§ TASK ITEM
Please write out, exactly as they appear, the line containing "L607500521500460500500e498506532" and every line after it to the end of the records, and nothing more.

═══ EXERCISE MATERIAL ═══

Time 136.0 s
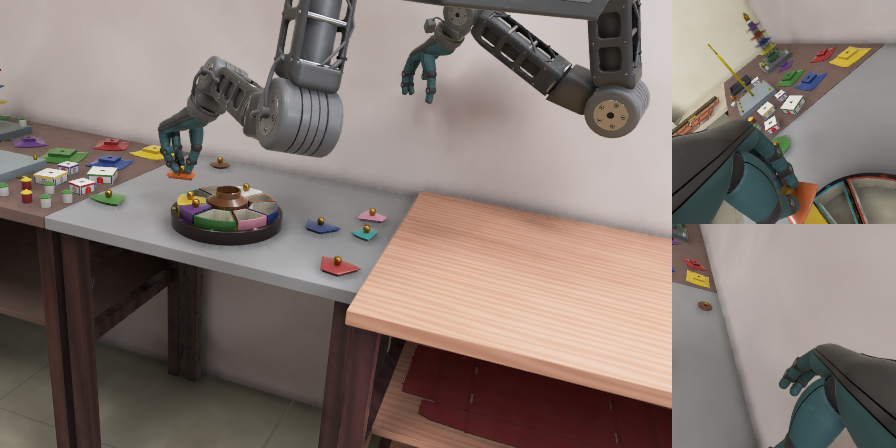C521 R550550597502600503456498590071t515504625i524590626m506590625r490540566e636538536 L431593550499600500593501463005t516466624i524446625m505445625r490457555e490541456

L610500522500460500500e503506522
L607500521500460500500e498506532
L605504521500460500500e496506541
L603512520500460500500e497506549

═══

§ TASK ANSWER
L607500521500460500500e498506532
L605504521500460500500e496506541
L603512520500460500500e497506549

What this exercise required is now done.